Apesar de
condicionados por currículos oficiais deficientes, os manuais escolares de
História podem ser instrumentos eficazes para transmitir aos alunos uma visão
do passado que os ajude a formar uma cultura histórica pessoal e a desenvolver
aptidões críticas sobre a realidade do passado e do presente.
Vou
correr o risco de apresentar como exemplos de boas práticas livros por mim
editados (ou de que fui também coautor). Mas esta opção de risco tem a vantagem
de poder exemplificar os meus pontos de vista com “obra minha”, de que tenho a
obrigação de conhecer os fundamentos pedagógicos e didáticos e assumir a
responsabilidade dos resultados, aqui mostrados.
No caso
desta “página dupla”, podem observar-se os aspetos interdependentes que julgo
necessários a típicas páginas de estudo num manual do Ensino Básico (clicar na
imagem para abrir PDF, que convém visualizar em facing – as duas páginas lado a lado):
· As duas páginas (ou “página dupla”) que o aluno tem abertas
em qualquer parte do manual devem corresponder a uma pequena unidade de saber
(com grande coerência interna) e, preferencialmente, a um tempo letivo (ou
“aula”). Isto implica não ter muito texto informativo, demasiados documentos ou
atividades em excesso para o tempo disponível (atualmente 45 a 50 minutos).
· O texto informativo é o fio
condutor desta pequena unidade de
saber. Neste caso, é previamente enquadrado por um título e por uma
localização espácio-temporal (ver cabeçalho da 1.ª página). Este texto deve ser
lido e interpretado em sala de aula, sob orientação do professor. De contrário,
o aluno fica abandonado a si mesmo, não vai utilizar todo o potencial
informativo do texto e vão acentuar-se diferenças cognitivas e de aprendizagem
entre os alunos (proporcionais às diferenças de hábitos e condições de estudo
que já trazem consigo). Corresponde à secção de página “Aprendo…”.
· O texto informativo
deve estar resumido em esquema gráfico
(ver secção “Sintetizo…” no fim da
1.ª página). Este resumo gráfico permite apreender o essencial do texto
informativo num golpe de vista. Pode ser utilizado pelo aluno antes ou depois
da leitura do texto e serve sobretudo para explicitar as relações fundamentais
entre os principais dados do texto e entre estes e os conceitos.
· O texto informativo
está assente em conceitos – estes
estão graficamente diferenciados e definidos na página (neste caso, incluídos
no resumo gráfico da secção “Aprendo…”).
O conceito num texto informativo não é meramente uma palavra mais difícil que
necessita ser descodificada ao aluno. O conceito é uma palavra-chave, um marco
que sintetiza e agrega conhecimento.

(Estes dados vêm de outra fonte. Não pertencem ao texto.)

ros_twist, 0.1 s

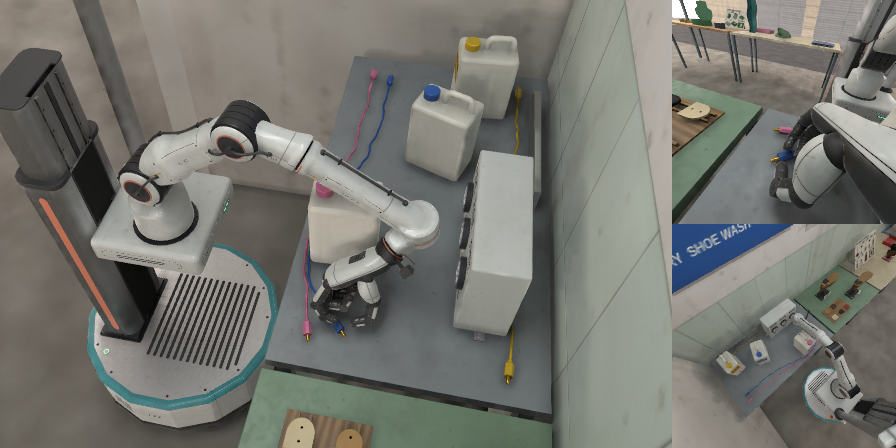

Por essa razão, se bem entendido, o
conceito vai funcionar na mente do aluno como um instrumento de relacionação e
agregação instantânea de elementos informativos diferentes e permitir-lhe
progredir na aprendizagem. Isto porque, uma vez dominado na sua significação,
vai poder ser aplicado pelo aluno a novas situações, não previstas no manual
(ou que apareçam noutra parte do manual). Por esta razão, qualquer conceito
deve ser definido logo na sua primeira ocorrência no texto (se, por alguma
razão, a definição não é conveniente nessa parte do livro ou da matéria, o seu
uso deve ser aí evitado).
· O texto informativo
deve estar articulado com as fontes ou
documentos escritos e iconográficos apresentados, de modo que estes sejam
extensões e/ou ilustrações do texto informativo. Já foi dito antes: os
documentos são subsidiários do texto informativo e não o contrário. O fio
condutor da aprendizagem é o texto informativo; logo, os documentos devem ser
remetidos a partir do texto informativo. A função dos documentos é ilustrar
e/ou fundamentar afirmações do texto informativo. A importância da análise
(observação, leitura e interpretação) dos documentos decorre desta sua função
de ilustração e fundamentação do fio condutor da aprendizagem patente no texto
informativo. As boas práticas na seleção e edição destes documentos terão de
ficar para tema de um próximo texto.
· As atividades de página têm de incidir tanto sobre a interpretação do
texto informativo quanto sobre as fontes históricas ilustrativas. A presença
destas atividades é o que distingue um manual escolar de outro tipo de livro
que veicule conhecimentos. Estas atividades, antes de qualquer propósito de
avaliação pura e “hierárquica” (docente/discente), servem para o aluno fazer um
controlo da sua própria aprendizagem. Isto tem consequências importantíssimas
no modo como as atividades de página devem ser concebidas. Elas não servem
(apenas ou fundamentalmente) para aferir se o aluno “reteve conhecimentos” –
expressão muito usada. Não servem sequer para aferir, numa preocupação mais
próxima dos construtivistas, se eles são capazes de operacionalizar
competências (skills). Elas servem,
pelo contrário, para conduzir o aluno àquilo que é essencial na informação que
lhe foi transmitida na “página dupla” – no texto informativo, auxiliado pelos
documentos. E por “informação” não se entende aqui um conjunto de dados ou
“factos”. Entende-se ligações lógicas (sequenciais ou de causa/efeito)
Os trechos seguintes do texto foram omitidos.